Ava shrugged off his explanation, still saddened that her grandmother had entrusted the journal to Owen but not to her.

"Lena is a woman unto herself. Just like you. And if Lena couldn't stop you from your rogue mission, she wanted you to have every possible advantage."

At Owen's words the smell of peppermint tea once again seemed to linger in the air. Ava remembered that afternoon in her grandmother's kitchen, warm sunlight dancing across the patterns of the room, as Lena had explained the true history of the Gaia and Ares—disobeying a direct order of the Elders. As if her grandmother had known Ava might end up here, in this car, far from her Order and her home, and in grave danger. She smiled. "Show me."

Owen opened the book carefully. Ava watched intently, trying to make out the pictures as he flipped through the pages quickly. She shivered, catching a glimpse of a picture of someone who looked like herself, eyes closed in eternal repose. Ella. Would she meet the same fate?

Owen stopped on a page with an image of the same woman, her great-aunt Ella. This time her great-aunt was clearly alive, but she looked...unwell. In the drawing, her hair was tousled and there were deep circles under her eyes—although the eyes themselves were lit with a manic glow.

November 11, 1942

Ella is still not herself. It's been five days now since she returned from whatever happened to her in the Pacific. I've been tasked with keeping an eye on her but nobody will tell me why or what I should be looking for. It's very frustrating—the Elders haven't treated me this way since I was very young. It's clear that Ella is more powerful than ever physically. But mentally—she seems slightly unwell? Nothing too obvious—you know Ella, she hates to seem anything but perfect. But sometimes I catch her when she thinks she's alone. Whispering to herself, she's always whispering to herself. And giggling.

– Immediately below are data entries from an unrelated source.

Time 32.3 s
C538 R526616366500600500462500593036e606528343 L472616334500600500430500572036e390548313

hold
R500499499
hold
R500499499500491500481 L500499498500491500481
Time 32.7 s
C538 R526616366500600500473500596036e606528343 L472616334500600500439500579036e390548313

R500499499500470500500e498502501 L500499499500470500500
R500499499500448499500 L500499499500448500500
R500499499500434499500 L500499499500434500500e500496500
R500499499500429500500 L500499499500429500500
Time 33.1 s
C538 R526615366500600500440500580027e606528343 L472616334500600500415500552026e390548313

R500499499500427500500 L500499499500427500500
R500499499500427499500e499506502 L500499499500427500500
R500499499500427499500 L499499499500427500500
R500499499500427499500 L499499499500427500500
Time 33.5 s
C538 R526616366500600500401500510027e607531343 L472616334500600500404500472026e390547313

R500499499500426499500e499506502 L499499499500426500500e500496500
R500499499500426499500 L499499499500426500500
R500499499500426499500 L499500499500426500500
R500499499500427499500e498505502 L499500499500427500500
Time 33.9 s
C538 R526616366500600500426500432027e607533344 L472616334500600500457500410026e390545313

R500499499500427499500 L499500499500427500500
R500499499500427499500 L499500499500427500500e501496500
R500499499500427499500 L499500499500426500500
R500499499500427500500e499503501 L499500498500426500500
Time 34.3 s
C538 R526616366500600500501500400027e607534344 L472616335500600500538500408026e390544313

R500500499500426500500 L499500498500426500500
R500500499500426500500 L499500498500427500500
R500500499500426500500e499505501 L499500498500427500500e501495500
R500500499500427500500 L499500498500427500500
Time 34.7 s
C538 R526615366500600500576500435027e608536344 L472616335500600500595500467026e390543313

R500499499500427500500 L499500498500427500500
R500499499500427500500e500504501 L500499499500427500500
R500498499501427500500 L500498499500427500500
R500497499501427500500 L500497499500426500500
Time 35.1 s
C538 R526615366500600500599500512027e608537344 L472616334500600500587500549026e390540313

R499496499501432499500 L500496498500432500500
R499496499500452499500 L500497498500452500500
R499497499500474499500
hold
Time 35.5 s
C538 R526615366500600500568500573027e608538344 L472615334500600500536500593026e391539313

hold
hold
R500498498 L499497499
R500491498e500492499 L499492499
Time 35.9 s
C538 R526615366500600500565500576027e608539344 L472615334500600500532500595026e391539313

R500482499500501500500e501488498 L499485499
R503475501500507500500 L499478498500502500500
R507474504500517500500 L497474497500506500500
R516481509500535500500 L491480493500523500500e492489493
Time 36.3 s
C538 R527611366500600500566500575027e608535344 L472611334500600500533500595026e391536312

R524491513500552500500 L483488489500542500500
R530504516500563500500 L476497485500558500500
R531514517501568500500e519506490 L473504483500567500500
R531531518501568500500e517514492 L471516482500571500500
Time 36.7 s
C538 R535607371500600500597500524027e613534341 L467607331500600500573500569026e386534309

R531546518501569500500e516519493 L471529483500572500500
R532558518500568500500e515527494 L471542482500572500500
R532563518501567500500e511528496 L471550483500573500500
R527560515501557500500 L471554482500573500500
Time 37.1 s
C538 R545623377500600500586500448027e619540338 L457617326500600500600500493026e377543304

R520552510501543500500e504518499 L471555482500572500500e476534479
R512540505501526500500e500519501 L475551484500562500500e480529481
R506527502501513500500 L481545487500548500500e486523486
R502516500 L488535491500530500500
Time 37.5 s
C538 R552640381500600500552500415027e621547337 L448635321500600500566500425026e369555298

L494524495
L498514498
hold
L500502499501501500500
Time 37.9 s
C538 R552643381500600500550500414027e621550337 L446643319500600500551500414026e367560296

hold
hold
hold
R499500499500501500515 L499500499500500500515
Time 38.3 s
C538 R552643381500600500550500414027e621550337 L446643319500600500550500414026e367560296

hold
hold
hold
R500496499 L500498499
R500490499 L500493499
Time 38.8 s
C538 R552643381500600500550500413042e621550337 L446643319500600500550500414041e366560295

I couldn't make out what she was saying until last night. I made dinner for the two of us. I even agreed to sneak some of mother and father's wine with her, hoping it might loosen her inhibitions and get her talking about her time in the ocean. Then I begged off with a headache and sat in wait upstairs, listening for the familiar jabbering. This time I caught snatches of her words. "I passed...I passed the test. Her test," Ella would repeat over and over, giggling to herself.